Abbigliamento e disabilità
Per chi deve servirsi di una o più protesi, o per chi ha bisogno di una carrozzina per muoversi, la maggior parte degli abiti in circolazione rappresenta un ulteriore ostacolo da superare nella vita di tutti i giorni perché, nella stragrande maggioranza dei casi, i parametri secondo cui questi capi vengono studiati sono quelli dei normodotati. Provate a pensare come fare ad allacciare una zip o ad abbottonare una camicia con una mano sola, ma anche a indossare un paio di pantaloni da seduti, oppure avere un piede solo ed essere costretti a comprare due scarpe.
Quello che viene definito adaptive clothing è l’abbigliamento studiato, pensato e progettato per chi ha una disabilità: in questo campo rientrano zip e bottoni magnetici ad esempio, ma anche tessuti studiati per non infastidire chi è nello spettro dell’autismo e non tollera certi materiali, ancora scarpe senza lacci o accessori pensati per chi indossa delle protesi.
Come nel caso di chi non ha un corpo conforme perché sovrappeso, nel caso di chi ha un corpo considerato non conforme, il fulcro sta nella necessità di chi vive questi corpi di potersi esprimere e poter godere di abiti belli da vedere, performanti o sostenibili esattamente come chi si è ritrovato un corpo “standard”. In passato, i prodotti di adaptive clothing erano spesso progettati per essere poco appariscenti, esattamente come le carrozzine nere o le protesi e gli apparecchi acustici color carne, fortunatamente questo approccio sta cambiando e, sempre più brand, e grandi player del settore stanno includendo design adaptive nei loro prodotti.
Tommy Hilfiger ha un’intera linea adaptive, Asos nel 2018 ha creato una linea di tute per chi utilizza carrozzina e anche degli orecchini che potessero essere indossati da persone con impianti cocleari (apparecchi acustici per chi è sordo o ha una ristretta capacità uditiva). Nike, applicando i principi del “design universale” con le Flyease ha creato delle sneakers che possono essere indossate senza l’utilizzo delle mani.

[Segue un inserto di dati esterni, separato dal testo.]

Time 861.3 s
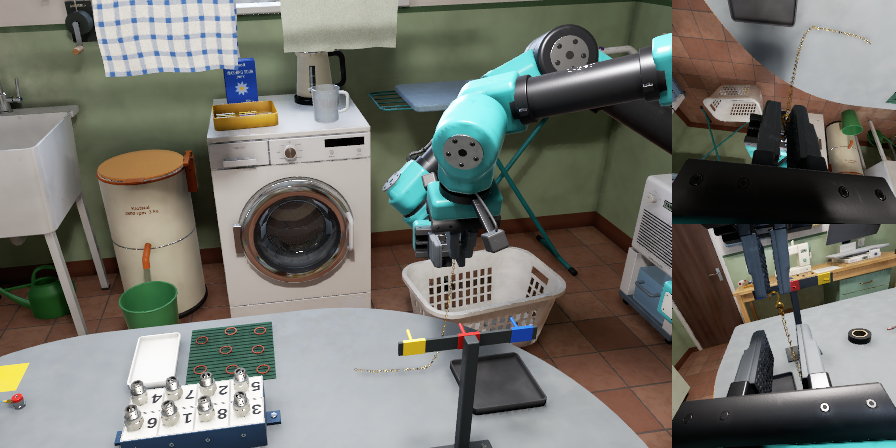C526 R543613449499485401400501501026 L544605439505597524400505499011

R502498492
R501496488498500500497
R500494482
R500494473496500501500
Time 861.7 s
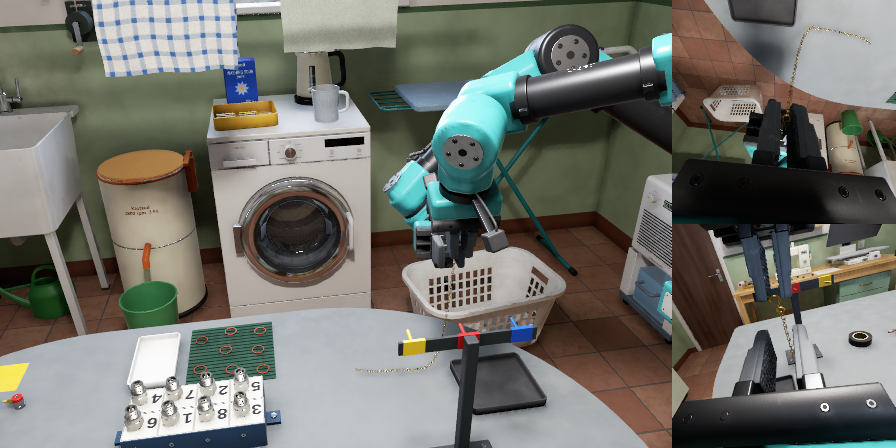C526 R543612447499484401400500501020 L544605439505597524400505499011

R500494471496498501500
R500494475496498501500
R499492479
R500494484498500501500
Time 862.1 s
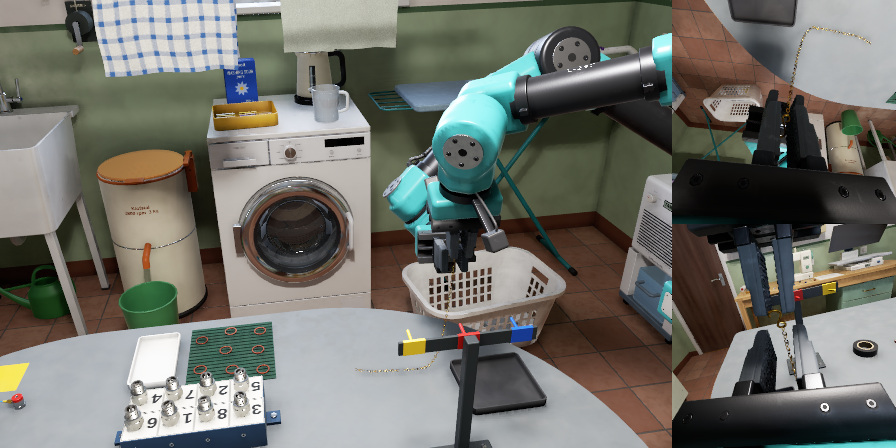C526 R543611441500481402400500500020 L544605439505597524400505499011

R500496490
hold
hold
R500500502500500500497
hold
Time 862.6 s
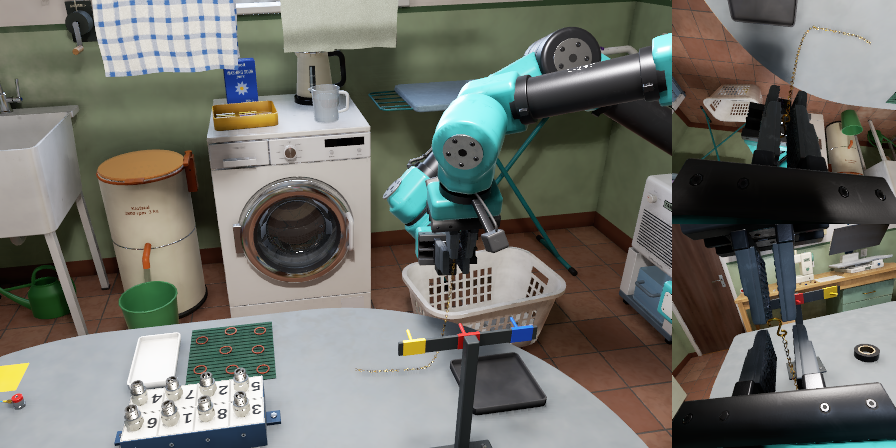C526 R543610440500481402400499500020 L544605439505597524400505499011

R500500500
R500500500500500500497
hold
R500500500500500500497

L’avanzamento tecnologico consente al design adaptive di coniugare funzionalità ed estetica, ma dà una grossa mano anche in fatto di esperienza di acquisto: il sistema Every Human’s Unpaired, grazie a un sistema di ordinazioni più sofisticato di quello standard, permette ad esempio di acquistare scarpe singole e ricercarle per parametri che includano non solo la taglia, ma anche lunghezza e grandezza, cosa non trascurabile per chi indossa una protesi.
Nonostante la tecnologia abbia reso possibile fare passi da gigante, le persone disabili che siano interessate all’estetica e alla sostenibilità, oltre che alla funzionalità, hanno veramente poche opzioni a disposizione. Tra questi Unhidden, fondato da una ragazza che è diventata disabile dopo aver lavorato per anni nella moda, MIGA Swimwear che produce costumi adaptive in poliammide riciclato e I Am Denim, brand specializzato in jeanseria che offre prodotti anche per chi ha subito interventi in zone delicate per i pantaloni, o per il post parto.